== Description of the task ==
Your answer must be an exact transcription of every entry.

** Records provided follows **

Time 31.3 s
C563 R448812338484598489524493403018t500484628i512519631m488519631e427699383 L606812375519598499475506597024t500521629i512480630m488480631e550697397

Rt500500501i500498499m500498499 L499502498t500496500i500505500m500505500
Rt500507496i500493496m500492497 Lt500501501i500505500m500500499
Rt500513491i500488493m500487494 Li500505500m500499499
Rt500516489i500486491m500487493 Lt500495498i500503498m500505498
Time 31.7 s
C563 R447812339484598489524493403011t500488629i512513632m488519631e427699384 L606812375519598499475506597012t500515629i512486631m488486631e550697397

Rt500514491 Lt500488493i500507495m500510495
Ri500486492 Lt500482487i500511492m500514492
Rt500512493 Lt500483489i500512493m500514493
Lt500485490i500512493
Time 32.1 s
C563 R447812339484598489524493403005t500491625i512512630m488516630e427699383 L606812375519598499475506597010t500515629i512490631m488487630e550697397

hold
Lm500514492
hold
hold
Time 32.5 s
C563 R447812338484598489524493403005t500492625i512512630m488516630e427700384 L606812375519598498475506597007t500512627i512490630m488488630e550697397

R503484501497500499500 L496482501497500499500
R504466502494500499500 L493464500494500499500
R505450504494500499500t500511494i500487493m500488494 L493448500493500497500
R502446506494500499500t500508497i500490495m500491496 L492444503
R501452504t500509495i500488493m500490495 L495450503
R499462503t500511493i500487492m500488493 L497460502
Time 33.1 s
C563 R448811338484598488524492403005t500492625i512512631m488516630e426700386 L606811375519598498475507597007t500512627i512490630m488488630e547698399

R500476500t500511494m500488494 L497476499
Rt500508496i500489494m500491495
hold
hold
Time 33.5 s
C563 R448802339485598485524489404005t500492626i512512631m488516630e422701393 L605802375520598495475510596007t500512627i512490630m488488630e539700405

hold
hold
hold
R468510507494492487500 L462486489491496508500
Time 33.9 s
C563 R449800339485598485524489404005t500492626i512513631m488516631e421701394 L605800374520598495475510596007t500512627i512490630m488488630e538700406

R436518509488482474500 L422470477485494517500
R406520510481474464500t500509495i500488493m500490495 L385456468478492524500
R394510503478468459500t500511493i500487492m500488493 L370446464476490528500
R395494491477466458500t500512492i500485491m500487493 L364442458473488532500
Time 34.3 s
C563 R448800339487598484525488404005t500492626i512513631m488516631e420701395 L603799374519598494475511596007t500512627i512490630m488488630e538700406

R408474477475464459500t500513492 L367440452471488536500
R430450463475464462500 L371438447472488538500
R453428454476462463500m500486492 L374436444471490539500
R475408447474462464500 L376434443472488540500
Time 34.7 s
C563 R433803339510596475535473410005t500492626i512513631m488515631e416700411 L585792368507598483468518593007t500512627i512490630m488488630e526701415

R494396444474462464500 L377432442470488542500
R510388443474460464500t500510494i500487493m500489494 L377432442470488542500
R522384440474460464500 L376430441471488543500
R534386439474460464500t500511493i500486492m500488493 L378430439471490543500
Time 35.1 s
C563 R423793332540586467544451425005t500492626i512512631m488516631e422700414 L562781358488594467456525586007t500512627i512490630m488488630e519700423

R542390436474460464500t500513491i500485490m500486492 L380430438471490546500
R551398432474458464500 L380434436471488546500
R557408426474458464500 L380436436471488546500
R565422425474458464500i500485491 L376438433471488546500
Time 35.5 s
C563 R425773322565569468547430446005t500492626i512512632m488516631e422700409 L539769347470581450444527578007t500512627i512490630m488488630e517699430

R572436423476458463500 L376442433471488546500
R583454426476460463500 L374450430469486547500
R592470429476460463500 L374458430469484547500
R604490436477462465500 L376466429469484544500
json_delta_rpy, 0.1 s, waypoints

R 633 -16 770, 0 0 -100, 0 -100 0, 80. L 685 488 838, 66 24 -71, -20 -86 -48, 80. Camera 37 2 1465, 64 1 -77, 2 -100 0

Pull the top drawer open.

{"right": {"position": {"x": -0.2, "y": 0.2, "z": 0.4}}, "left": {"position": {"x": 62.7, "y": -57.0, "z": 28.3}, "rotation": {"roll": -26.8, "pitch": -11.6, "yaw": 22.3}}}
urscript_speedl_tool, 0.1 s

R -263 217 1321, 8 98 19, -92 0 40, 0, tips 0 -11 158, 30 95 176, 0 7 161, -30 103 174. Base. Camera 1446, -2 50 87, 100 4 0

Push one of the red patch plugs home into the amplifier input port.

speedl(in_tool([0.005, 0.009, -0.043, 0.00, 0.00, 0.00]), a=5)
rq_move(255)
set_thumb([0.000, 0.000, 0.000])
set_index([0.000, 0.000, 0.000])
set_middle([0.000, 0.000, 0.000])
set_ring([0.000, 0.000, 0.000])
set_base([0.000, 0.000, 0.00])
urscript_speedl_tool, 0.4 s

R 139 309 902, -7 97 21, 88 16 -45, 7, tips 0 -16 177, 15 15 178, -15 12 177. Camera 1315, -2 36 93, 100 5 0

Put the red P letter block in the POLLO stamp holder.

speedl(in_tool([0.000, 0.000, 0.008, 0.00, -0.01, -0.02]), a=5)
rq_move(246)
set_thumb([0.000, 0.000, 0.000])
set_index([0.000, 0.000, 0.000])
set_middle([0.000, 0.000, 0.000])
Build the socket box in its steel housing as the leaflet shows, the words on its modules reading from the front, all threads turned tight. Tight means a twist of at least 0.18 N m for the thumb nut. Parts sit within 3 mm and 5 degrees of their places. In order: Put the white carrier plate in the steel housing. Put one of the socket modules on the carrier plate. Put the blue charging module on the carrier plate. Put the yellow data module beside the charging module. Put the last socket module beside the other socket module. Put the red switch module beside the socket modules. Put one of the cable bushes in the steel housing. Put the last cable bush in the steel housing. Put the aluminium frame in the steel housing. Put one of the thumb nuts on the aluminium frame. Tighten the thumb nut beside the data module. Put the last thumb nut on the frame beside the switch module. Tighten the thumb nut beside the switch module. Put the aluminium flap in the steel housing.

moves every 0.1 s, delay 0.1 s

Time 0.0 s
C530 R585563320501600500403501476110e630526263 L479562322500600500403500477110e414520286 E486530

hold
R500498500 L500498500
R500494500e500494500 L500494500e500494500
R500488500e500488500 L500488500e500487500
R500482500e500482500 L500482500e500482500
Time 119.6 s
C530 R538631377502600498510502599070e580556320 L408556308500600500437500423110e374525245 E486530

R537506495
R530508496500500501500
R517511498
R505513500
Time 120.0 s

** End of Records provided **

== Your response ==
Time 31.3 s
C563 R448812338484598489524493403018t500484628i512519631m488519631e427699383 L606812375519598499475506597024t500521629i512480630m488480631e550697397

Rt500500501i500498499m500498499 L499502498t500496500i500505500m500505500
Rt500507496i500493496m500492497 Lt500501501i500505500m500500499
Rt500513491i500488493m500487494 Li500505500m500499499
Rt500516489i500486491m500487493 Lt500495498i500503498m500505498
Time 31.7 s
C563 R447812339484598489524493403011t500488629i512513632m488519631e427699384 L606812375519598499475506597012t500515629i512486631m488486631e550697397

Rt500514491 Lt500488493i500507495m500510495
Ri500486492 Lt500482487i500511492m500514492
Rt500512493 Lt500483489i500512493m500514493
Lt500485490i500512493
Time 32.1 s
C563 R447812339484598489524493403005t500491625i512512630m488516630e427699383 L606812375519598499475506597010t500515629i512490631m488487630e550697397

hold
Lm500514492
hold
hold
Time 32.5 s
C563 R447812338484598489524493403005t500492625i512512630m488516630e427700384 L606812375519598498475506597007t500512627i512490630m488488630e550697397

R503484501497500499500 L496482501497500499500
R504466502494500499500 L493464500494500499500
R505450504494500499500t500511494i500487493m500488494 L493448500493500497500
R502446506494500499500t500508497i500490495m500491496 L492444503
R501452504t500509495i500488493m500490495 L495450503
R499462503t500511493i500487492m500488493 L497460502
Time 33.1 s
C563 R448811338484598488524492403005t500492625i512512631m488516630e426700386 L606811375519598498475507597007t500512627i512490630m488488630e547698399

R500476500t500511494m500488494 L497476499
Rt500508496i500489494m500491495
hold
hold
Time 33.5 s
C563 R448802339485598485524489404005t500492626i512512631m488516630e422701393 L605802375520598495475510596007t500512627i512490630m488488630e539700405

hold
hold
hold
R468510507494492487500 L462486489491496508500
Time 33.9 s
C563 R449800339485598485524489404005t500492626i512513631m488516631e421701394 L605800374520598495475510596007t500512627i512490630m488488630e538700406

R436518509488482474500 L422470477485494517500
R406520510481474464500t500509495i500488493m500490495 L385456468478492524500
R394510503478468459500t500511493i500487492m500488493 L370446464476490528500
R395494491477466458500t500512492i500485491m500487493 L364442458473488532500
Time 34.3 s
C563 R448800339487598484525488404005t500492626i512513631m488516631e420701395 L603799374519598494475511596007t500512627i512490630m488488630e538700406

R408474477475464459500t500513492 L367440452471488536500
R430450463475464462500 L371438447472488538500
R453428454476462463500m500486492 L374436444471490539500
R475408447474462464500 L376434443472488540500
Time 34.7 s
C563 R433803339510596475535473410005t500492626i512513631m488515631e416700411 L585792368507598483468518593007t500512627i512490630m488488630e526701415

R494396444474462464500 L377432442470488542500
R510388443474460464500t500510494i500487493m500489494 L377432442470488542500
R522384440474460464500 L376430441471488543500
R534386439474460464500t500511493i500486492m500488493 L378430439471490543500
Time 35.1 s
C563 R423793332540586467544451425005t500492626i512512631m488516631e422700414 L562781358488594467456525586007t500512627i512490630m488488630e519700423

R542390436474460464500t500513491i500485490m500486492 L380430438471490546500
R551398432474458464500 L380434436471488546500
R557408426474458464500 L380436436471488546500
R565422425474458464500i500485491 L376438433471488546500
Time 35.5 s
C563 R425773322565569468547430446005t500492626i512512632m488516631e422700409 L539769347470581450444527578007t500512627i512490630m488488630e517699430

R572436423476458463500 L376442433471488546500
R583454426476460463500 L374450430469486547500
R592470429476460463500 L374458430469484547500
R604490436477462465500 L376466429469484544500
json_delta_rpy, 0.1 s, waypoints

R 633 -16 770, 0 0 -100, 0 -100 0, 80. L 685 488 838, 66 24 -71, -20 -86 -48, 80. Camera 37 2 1465, 64 1 -77, 2 -100 0

Pull the top drawer open.

{"right": {"position": {"x": -0.2, "y": 0.2, "z": 0.4}}, "left": {"position": {"x": 62.7, "y": -57.0, "z": 28.3}, "rotation": {"roll": -26.8, "pitch": -11.6, "yaw": 22.3}}}
urscript_speedl_tool, 0.1 s

R -263 217 1321, 8 98 19, -92 0 40, 0, tips 0 -11 158, 30 95 176, 0 7 161, -30 103 174. Base. Camera 1446, -2 50 87, 100 4 0

Push one of the red patch plugs home into the amplifier input port.

speedl(in_tool([0.005, 0.009, -0.043, 0.00, 0.00, 0.00]), a=5)
rq_move(255)
set_thumb([0.000, 0.000, 0.000])
set_index([0.000, 0.000, 0.000])
set_middle([0.000, 0.000, 0.000])
set_ring([0.000, 0.000, 0.000])
set_base([0.000, 0.000, 0.00])
urscript_speedl_tool, 0.4 s

R 139 309 902, -7 97 21, 88 16 -45, 7, tips 0 -16 177, 15 15 178, -15 12 177. Camera 1315, -2 36 93, 100 5 0

Put the red P letter block in the POLLO stamp holder.

speedl(in_tool([0.000, 0.000, 0.008, 0.00, -0.01, -0.02]), a=5)
rq_move(246)
set_thumb([0.000, 0.000, 0.000])
set_index([0.000, 0.000, 0.000])
set_middle([0.000, 0.000, 0.000])
Build the socket box in its steel housing as the leaflet shows, the words on its modules reading from the front, all threads turned tight. Tight means a twist of at least 0.18 N m for the thumb nut. Parts sit within 3 mm and 5 degrees of their places. In order: Put the white carrier plate in the steel housing. Put one of the socket modules on the carrier plate. Put the blue charging module on the carrier plate. Put the yellow data module beside the charging module. Put the last socket module beside the other socket module. Put the red switch module beside the socket modules. Put one of the cable bushes in the steel housing. Put the last cable bush in the steel housing. Put the aluminium frame in the steel housing. Put one of the thumb nuts on the aluminium frame. Tighten the thumb nut beside the data module. Put the last thumb nut on the frame beside the switch module. Tighten the thumb nut beside the switch module. Put the aluminium flap in the steel housing.

moves every 0.1 s, delay 0.1 s

Time 0.0 s
C530 R585563320501600500403501476110e630526263 L479562322500600500403500477110e414520286 E486530

hold
R500498500 L500498500
R500494500e500494500 L500494500e500494500
R500488500e500488500 L500488500e500487500
R500482500e500482500 L500482500e500482500
Time 119.6 s
C530 R538631377502600498510502599070e580556320 L408556308500600500437500423110e374525245 E486530

R537506495
R530508496500500501500
R517511498
R505513500
Time 120.0 s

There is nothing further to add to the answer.